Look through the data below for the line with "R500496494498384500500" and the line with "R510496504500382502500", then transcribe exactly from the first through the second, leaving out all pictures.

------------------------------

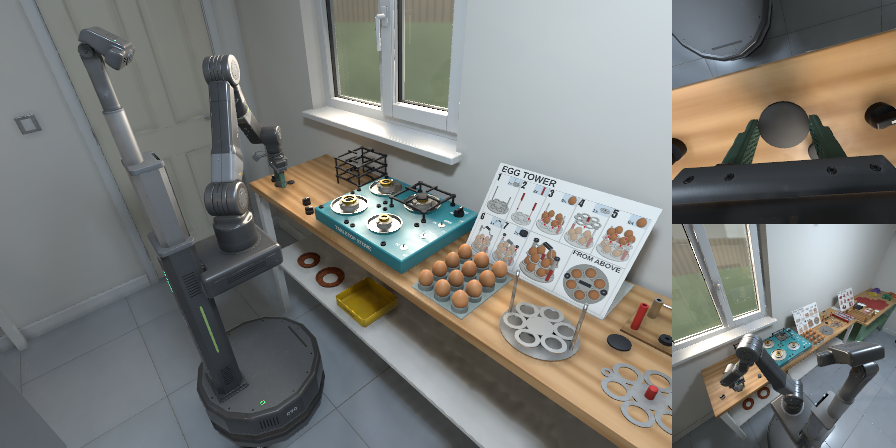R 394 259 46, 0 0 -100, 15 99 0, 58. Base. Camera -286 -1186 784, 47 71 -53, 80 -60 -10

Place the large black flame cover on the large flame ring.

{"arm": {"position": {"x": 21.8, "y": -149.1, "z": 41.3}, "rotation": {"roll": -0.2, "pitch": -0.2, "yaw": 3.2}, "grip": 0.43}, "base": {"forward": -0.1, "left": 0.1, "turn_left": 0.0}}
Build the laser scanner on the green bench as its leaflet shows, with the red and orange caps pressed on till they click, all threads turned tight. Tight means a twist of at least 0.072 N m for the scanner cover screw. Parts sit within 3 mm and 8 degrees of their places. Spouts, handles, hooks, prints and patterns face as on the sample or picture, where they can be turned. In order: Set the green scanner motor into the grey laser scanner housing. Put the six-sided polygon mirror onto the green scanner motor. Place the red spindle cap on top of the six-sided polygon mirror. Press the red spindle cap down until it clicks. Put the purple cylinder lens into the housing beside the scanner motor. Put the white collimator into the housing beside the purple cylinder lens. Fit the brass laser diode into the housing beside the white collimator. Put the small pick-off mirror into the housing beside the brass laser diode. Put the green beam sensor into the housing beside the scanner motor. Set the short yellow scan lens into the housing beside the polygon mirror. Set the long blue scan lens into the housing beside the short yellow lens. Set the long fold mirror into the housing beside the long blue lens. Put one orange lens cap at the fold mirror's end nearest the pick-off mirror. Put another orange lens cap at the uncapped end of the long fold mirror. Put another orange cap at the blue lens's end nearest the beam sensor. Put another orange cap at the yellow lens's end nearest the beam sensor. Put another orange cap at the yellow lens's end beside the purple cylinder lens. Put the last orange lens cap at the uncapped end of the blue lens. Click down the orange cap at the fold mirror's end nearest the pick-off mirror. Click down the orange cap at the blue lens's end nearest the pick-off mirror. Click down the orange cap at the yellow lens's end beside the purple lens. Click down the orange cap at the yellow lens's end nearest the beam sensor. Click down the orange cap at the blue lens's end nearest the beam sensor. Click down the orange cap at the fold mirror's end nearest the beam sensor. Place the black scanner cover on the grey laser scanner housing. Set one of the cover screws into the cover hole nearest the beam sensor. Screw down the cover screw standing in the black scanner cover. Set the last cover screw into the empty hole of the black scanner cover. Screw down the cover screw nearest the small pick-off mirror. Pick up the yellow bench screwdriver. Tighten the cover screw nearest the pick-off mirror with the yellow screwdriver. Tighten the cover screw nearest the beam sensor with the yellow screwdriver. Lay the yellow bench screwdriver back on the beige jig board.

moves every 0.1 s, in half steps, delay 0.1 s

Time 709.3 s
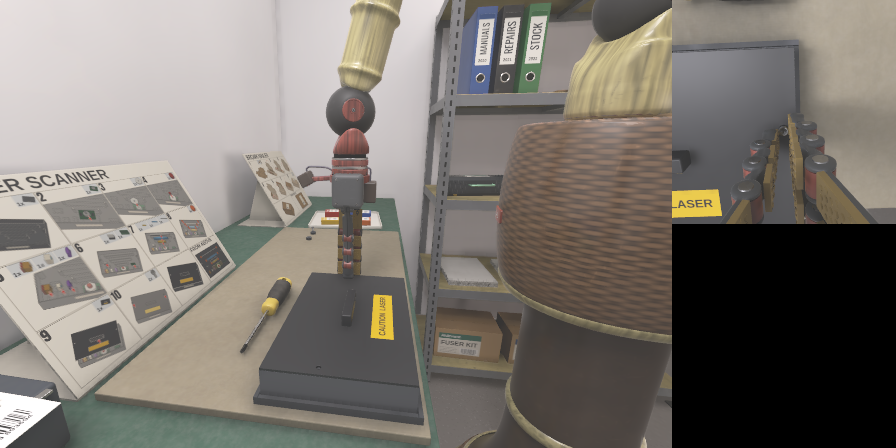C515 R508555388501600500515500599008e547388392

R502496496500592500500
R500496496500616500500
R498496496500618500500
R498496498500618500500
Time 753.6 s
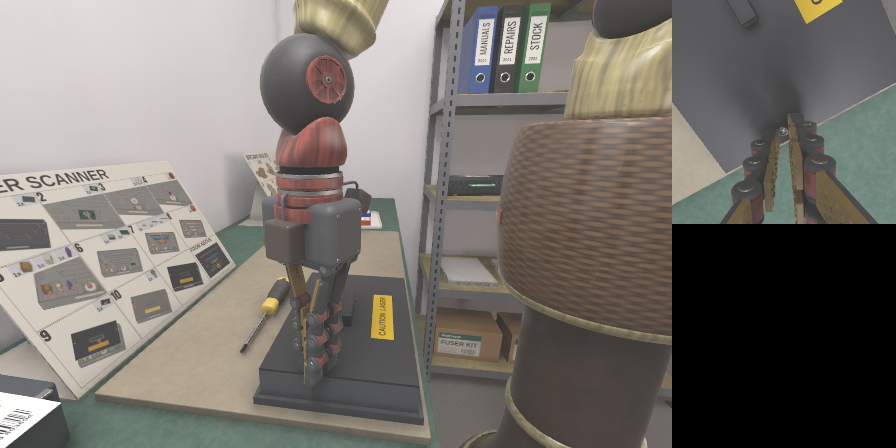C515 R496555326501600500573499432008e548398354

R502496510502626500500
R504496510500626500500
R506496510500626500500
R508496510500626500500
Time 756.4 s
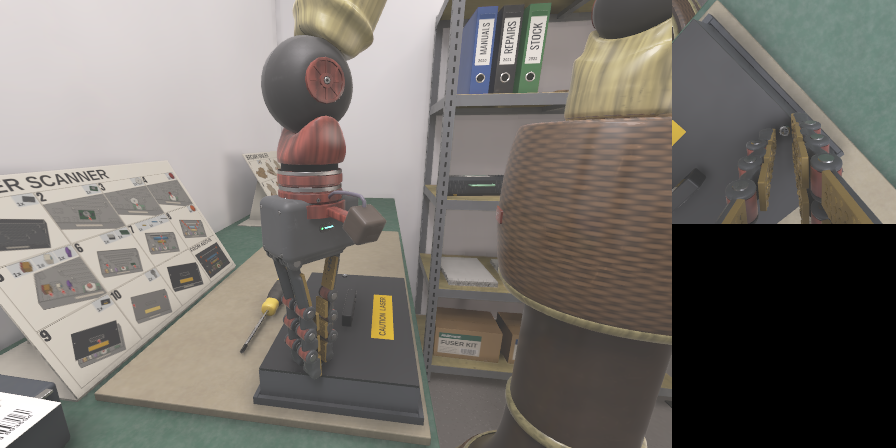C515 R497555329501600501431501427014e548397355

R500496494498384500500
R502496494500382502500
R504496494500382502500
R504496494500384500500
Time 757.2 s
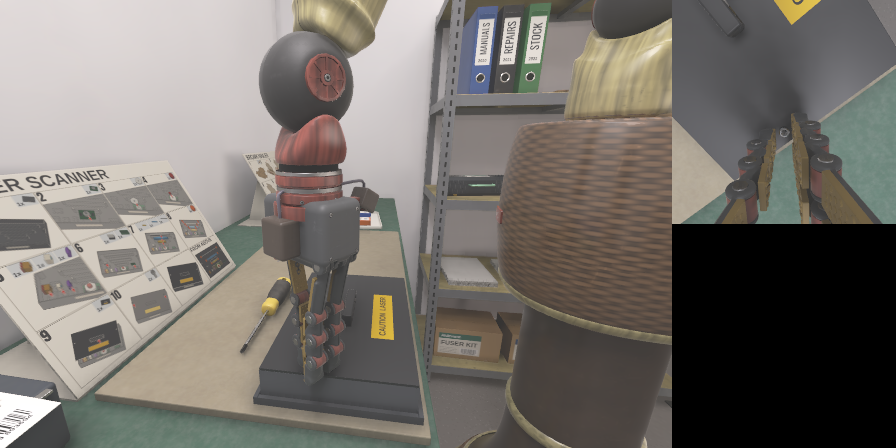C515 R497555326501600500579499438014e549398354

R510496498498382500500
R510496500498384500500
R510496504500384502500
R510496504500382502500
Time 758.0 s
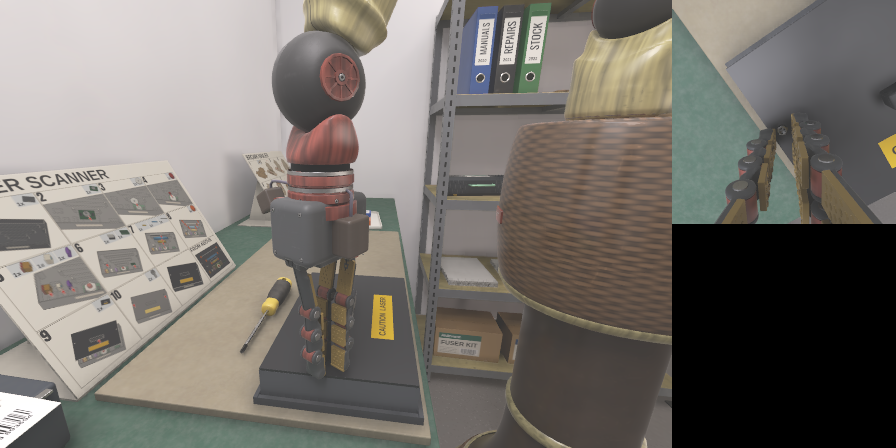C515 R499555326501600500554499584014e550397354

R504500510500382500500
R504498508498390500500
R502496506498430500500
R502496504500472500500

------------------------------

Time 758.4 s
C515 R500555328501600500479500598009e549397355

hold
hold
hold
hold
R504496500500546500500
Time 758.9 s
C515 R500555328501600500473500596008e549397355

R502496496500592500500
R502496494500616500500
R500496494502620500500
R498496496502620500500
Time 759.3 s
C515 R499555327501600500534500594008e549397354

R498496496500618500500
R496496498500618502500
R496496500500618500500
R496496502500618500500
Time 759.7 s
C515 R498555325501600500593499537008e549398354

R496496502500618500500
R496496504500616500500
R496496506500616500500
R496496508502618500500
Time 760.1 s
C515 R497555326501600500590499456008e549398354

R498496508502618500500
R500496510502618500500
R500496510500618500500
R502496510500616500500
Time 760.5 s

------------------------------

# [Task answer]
R500496494498384500500
R502496494500382502500
R504496494500382502500
R504496494500384500500
Time 757.2 s
C515 R497555326501600500579499438014e549398354

R510496498498382500500
R510496500498384500500
R510496504500384502500
R510496504500382502500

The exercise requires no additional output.